Uma jovem médica de 24 anos foi vítima de grave agressão física durante o atendimento no pronto-socorro municipal de Cássia, no estado de Minas Gerais. O episódio violento ocorreu na tarde da última quinta-feira, 25 de janeiro, e culminou na prisão em flagrante do paciente agressor.
Detalhes do ataque violento no hospital
De acordo com o boletim de ocorrência registrado pela Polícia Militar, o fato se deu por volta das 15 horas. Um homem de 35 anos foi levado à unidade de saúde desacordado, acompanhado por familiares. Ele apresentava sinais de embriaguez e havia suspeita de ingestão de entorpecentes. Após receber os primeiros cuidados e recuperar a consciência, o paciente iniciou um ataque súbito contra a médica plantonista.
A agressão foi tão grave que o homem chegou a enforcar a profissional de saúde. Enfermeiras que estavam no local intervieram, tentando aplicar uma medicação para conter o agressor e ajudar a colega a se livrar do ataque.
Cena de destruição e ameaças de morte
O quadro de violência se intensificou rapidamente. Segundo o relato policial, o indivíduo não parou na agressão à médica. Ele passou a ameaçar de morte tanto a doutora quanto as enfermeiras que tentavam intervir. Em seguida, direcionou sua fúria para a estrutura física do pronto-socorro.
O homem começou a danificar a recepção da unidade, quebrando vidros, cadeiras, mesas e portas a chutes e socos. Durante esse surto destrutivo, ele mesmo acabou sofrendo ferimentos no braço, na cabeça e no pé.
Intervenção policial e prisão em flagrante
A Polícia Militar foi acionada e conseguiu chegar ao local para conter a situação. Foi necessário o uso de sedativos e algemas para imobilizar o agressor, que continuava oferecendo resistência. Após ser atendido pelos próprios profissionais do hospital para os ferimentos que sofreu, ele foi preso em flagrante.

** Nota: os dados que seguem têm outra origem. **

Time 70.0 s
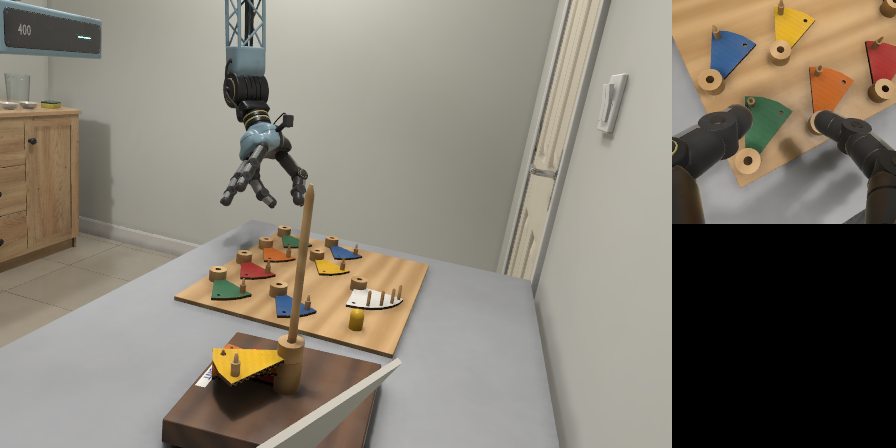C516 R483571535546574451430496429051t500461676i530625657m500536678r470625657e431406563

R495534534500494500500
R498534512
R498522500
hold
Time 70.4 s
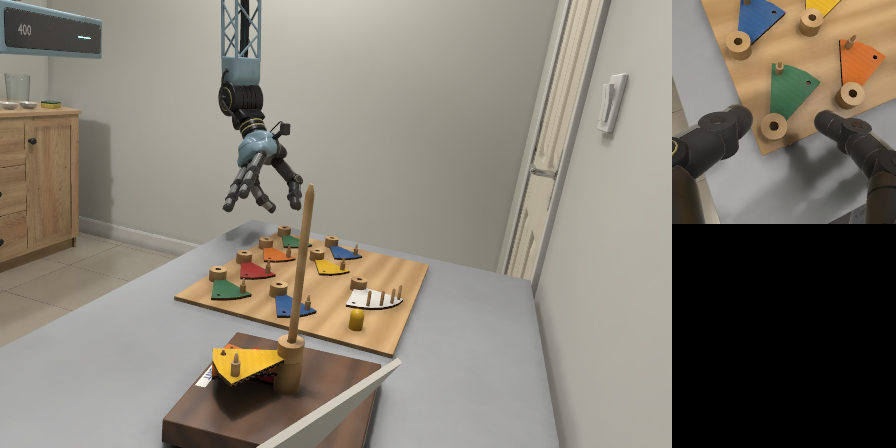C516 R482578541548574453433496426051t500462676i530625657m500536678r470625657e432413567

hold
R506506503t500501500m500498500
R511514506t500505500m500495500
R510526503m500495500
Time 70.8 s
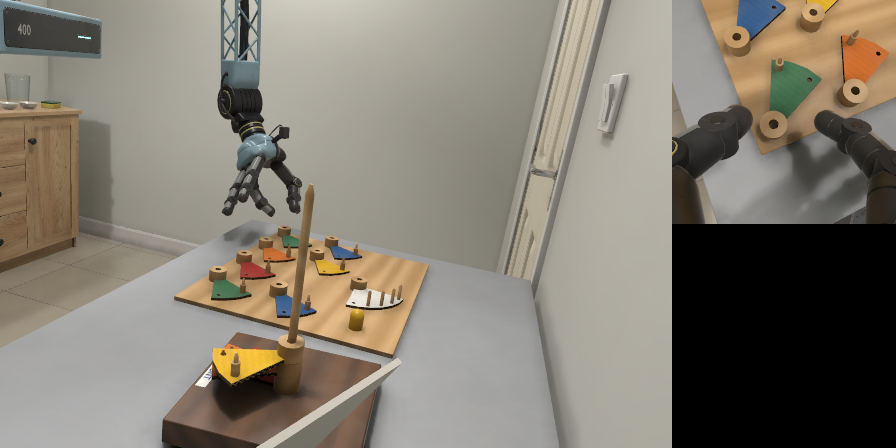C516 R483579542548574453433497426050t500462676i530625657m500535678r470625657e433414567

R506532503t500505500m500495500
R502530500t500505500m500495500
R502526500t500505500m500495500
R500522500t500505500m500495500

O paciente agressor foi encaminhado à Delegacia de Polícia Civil na cidade de Passos (MG). Ele responde pelos crimes de dano qualificado, ameaça, vias de fato/agressão e resistência à prisão. As providências legais seguem seu curso normal.
Este caso chocante reacende o debate sobre a segurança dos profissionais de saúde, especialmente daqueles que atuam na linha de frente em prontos-socorros, locais de alta pressão e onde situações envolvendo pacientes em estado alterado são frequentes.